Title: Spectral Fingerprinting and Analysis of Variance-Principal Component Analysis: A Tool for Classifying Variance in Plant Materials

Author
item Luthria, Devanand - Dave
item Harnly, James - Jim

Submitted to: International Conference of Polyphenols
Publication Type: Abstract Only
Publication Acceptance Date: 2/5/2008
Publication Date: 7/8/2008
Citation: Luthria, D.L., Harnly, J.M. 2008. Spectral Fingerprinting and Analysis of Variance-Principal Component Analysis: A Tool for Classifying Variance in Plant Materials. XXIV International Conference on Polyphenols, July 8-11, 2008, Salamanca, Spain.

Interpretive Summary:

Technical Abstract: Genetics and a variety of environmental factors (such as rainfall, pests, soil, irrigation levels, and fertilization) can lead to chemical differences in the same plant materials. A simple and inexpensive spectral fingerprinting (UV, IR, NIR, and Direct MS) method is described that allows classification of plant material based on the overall chemical composition.
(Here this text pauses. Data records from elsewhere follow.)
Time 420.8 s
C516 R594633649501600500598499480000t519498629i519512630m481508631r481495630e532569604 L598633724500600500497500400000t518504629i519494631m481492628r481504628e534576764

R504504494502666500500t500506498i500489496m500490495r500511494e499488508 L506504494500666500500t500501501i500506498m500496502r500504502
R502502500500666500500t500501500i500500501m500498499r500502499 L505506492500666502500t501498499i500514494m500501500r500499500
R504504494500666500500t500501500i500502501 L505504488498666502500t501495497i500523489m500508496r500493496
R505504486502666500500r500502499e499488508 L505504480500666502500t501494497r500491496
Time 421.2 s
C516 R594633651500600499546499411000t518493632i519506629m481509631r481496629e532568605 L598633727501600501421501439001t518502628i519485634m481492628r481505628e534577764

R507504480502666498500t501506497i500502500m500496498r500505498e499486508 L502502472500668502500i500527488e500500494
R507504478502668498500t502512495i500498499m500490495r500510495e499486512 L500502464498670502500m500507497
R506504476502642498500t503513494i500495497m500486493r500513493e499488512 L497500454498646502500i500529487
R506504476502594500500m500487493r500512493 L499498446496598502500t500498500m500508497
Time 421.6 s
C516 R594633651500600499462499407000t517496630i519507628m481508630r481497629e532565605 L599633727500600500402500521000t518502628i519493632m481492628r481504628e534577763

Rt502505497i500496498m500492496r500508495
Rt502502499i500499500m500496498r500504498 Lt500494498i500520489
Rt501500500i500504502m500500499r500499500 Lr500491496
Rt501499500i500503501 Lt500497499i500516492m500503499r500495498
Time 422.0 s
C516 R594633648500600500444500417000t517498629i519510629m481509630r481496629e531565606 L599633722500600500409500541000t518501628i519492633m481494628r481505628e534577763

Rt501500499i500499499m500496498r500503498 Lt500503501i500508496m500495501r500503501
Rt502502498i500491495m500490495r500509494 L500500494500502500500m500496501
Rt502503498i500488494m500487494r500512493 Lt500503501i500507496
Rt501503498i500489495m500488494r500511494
Spectral fingerprints (UV, IR, NIR, and Direct MS), in combination with analysis of variance-principal components analysis (ANOVA-PCA), were used to identify sources of variance in seven broccoli samples composed of two cultivars and seven different growing conditions (four levels of selenium irrigation, organic farming, and conventional farming with full or 80% irrigation). Freeze-dried powdered samples were extracted with methanol-water (60:40, v/v) and analyzed with no prior separation. Spectral fingerprints were acquired by UV, IR, NIR, and Direct MS. ANOVA-PCA was used to construct subset matrices that permitted easy testing of the hypothesis that cultivar and treatment contributed to a difference in the chemical expression of the broccoli. The sums of the squares of the same matrices were used to show the percentage of variance due to cultivar, treatment, and analytical repeatability. Fingerprinting will allow the rapid and inexpensive testing of plant materials to determine if there are chemical differences introduced by the cultivar, the growing conditions, or the processing conditions.